Thursday, January 4, 2018

Vampire (More than a) Weekend

Film: The Transfiguration
Format: DVD from DeKalb Public Library on laptop.

The last couple of years have been great for horror movies. Living in a world that seems to be constantly and continuously spiraling out of control on many fronts often has that sort of impact on the genre that deals specifically with both the real and unrealistic fears of the world. When a genre gets this sort of creative bump, there are going to be films that are left behind, ignored and overlooked. The Transfiguration is one of those films. Listed as a 2016 release, it didn’t really hit theaters until April of last year, and then made such a small ripple that not many people seem to have heard of it.

It’s also not a particularly easy film to classify. It is very much a film that plays on vampire lore, making it a vampire film in many ways. It is also not entirely clear if it is a film that wants to accept the supernatural aspects of vampirism or instead wants to travel down the road more or less paved by Martin. Are we dealing with a real vampire here or are we simply dealing with a very disturbed and disturbing young man?

That young man is Milo (Eric Ruffin), who lives with his older brother. We learn eventually that his father is gone and that his mother killed herself by slitting her wrists. Milo is friendless and a social outcast, often picked on by the gang-banging kids in his neighborhood. What they don’t know is that Milo has both an obsession and a terrible secret. Milo is obsessed with vampires and vampirism. He watches vampire movies exclusively, having a huge collection of vampire films on VHS. He also believes himself to be turning into a vampire, a transformation that he encourages by regularly killing people on the margins of society and drinking their blood. We get our first (ahem) taste of this in the opening scene when we meet Milo drinking the blood from the neck of a man in a public bathroom stall.
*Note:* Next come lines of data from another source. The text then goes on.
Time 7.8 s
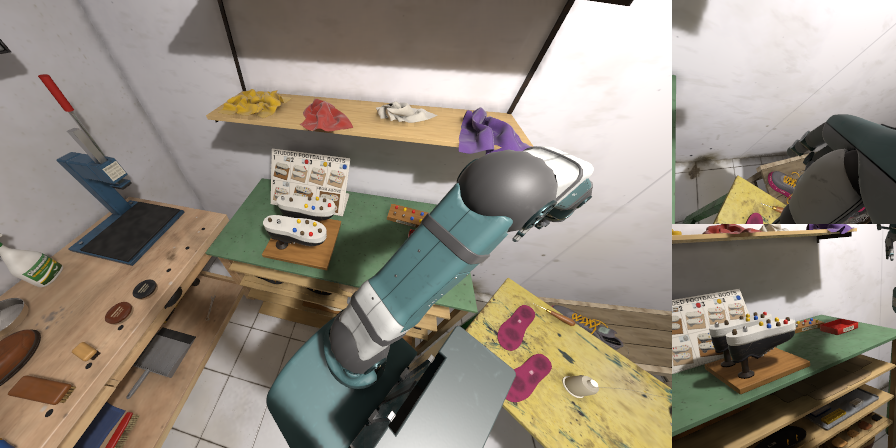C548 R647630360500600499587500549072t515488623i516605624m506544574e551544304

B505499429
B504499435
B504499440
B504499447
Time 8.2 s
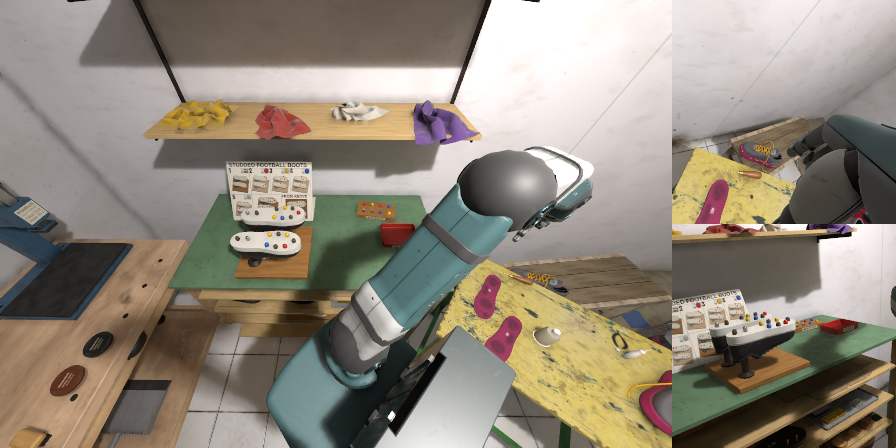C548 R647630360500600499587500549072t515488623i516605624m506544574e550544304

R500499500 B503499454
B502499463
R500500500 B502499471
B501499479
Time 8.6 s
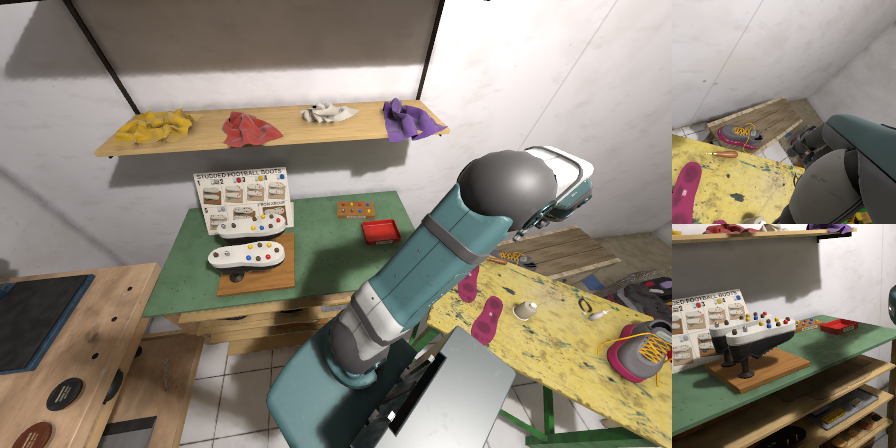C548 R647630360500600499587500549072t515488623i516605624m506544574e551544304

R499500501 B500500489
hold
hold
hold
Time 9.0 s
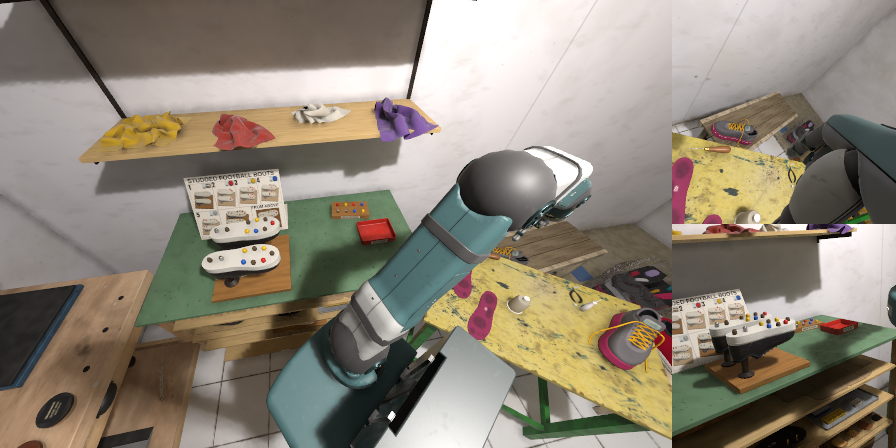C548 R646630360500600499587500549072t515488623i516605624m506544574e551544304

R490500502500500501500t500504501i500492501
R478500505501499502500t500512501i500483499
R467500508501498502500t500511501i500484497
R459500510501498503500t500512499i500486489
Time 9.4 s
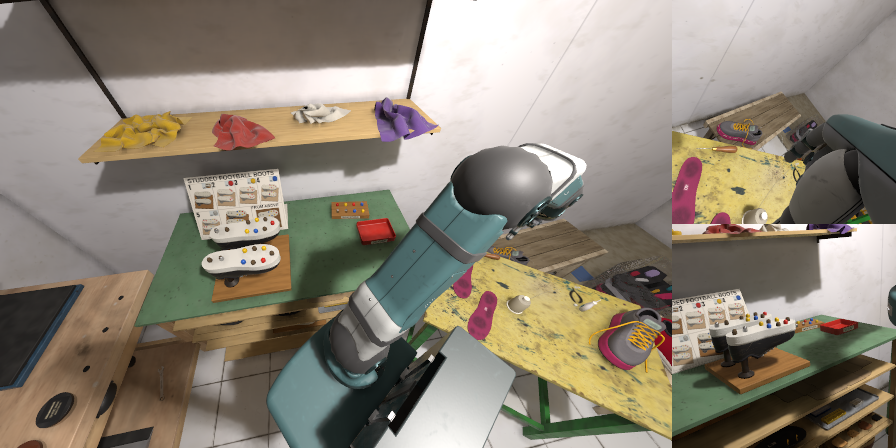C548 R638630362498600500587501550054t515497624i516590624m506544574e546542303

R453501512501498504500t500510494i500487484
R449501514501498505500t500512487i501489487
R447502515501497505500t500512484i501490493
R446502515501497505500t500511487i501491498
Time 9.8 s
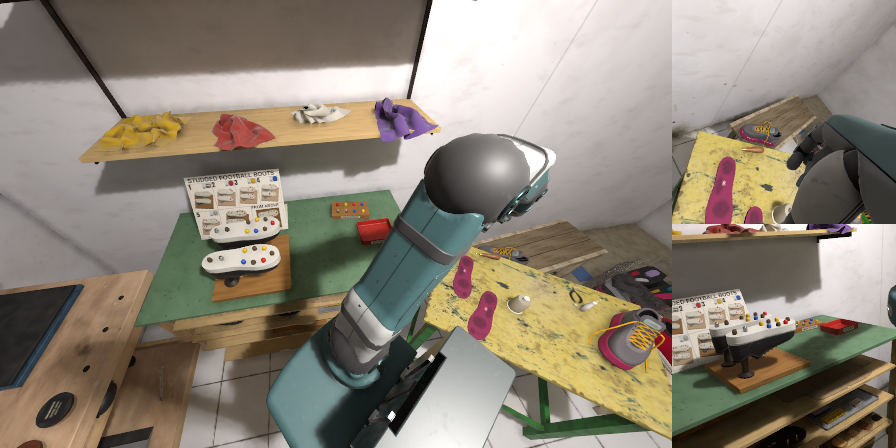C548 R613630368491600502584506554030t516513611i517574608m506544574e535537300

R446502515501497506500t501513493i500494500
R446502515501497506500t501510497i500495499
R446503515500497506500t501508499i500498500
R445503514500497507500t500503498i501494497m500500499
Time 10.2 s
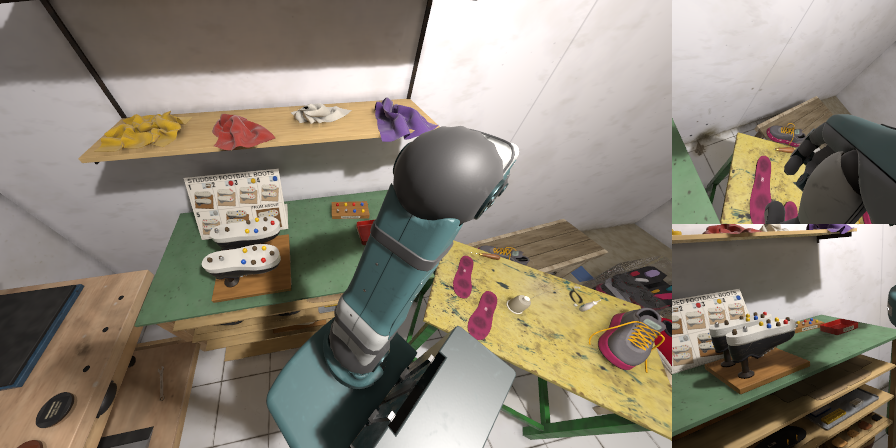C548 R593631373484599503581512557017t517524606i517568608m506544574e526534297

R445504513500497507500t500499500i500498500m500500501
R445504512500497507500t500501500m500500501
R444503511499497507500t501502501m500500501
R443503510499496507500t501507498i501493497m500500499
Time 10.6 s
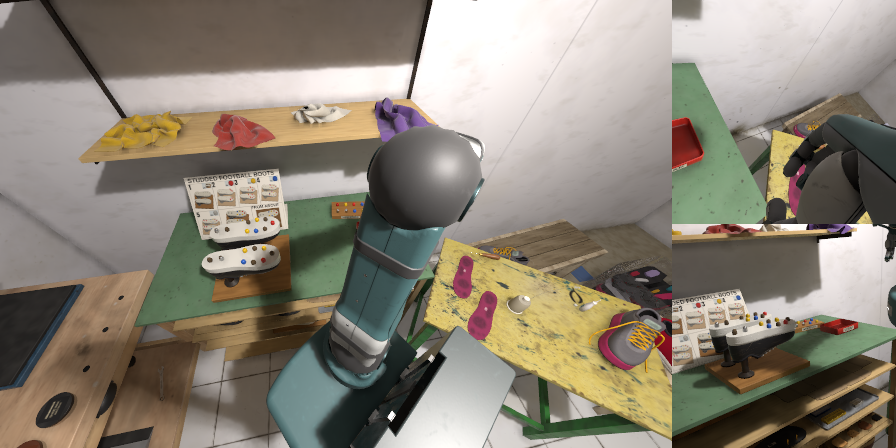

Things change at least marginally for Milo with the introduction of Sophie (Chloe Levine), a girl about Milo’s age, who moves into his building. Sophie lives with her abusive grandfather and is a cutter, slashing her arms with a razor blade in order to feel something. While Milo manages to freak her out multiple times—trying to drink the blood from her arm and showing her videos of animals being slaughtered—the two eventually form a sort of bond. For her, Milo is someone who can and will accept her and give her a way to stay out of the abusive clutches of her grandfather.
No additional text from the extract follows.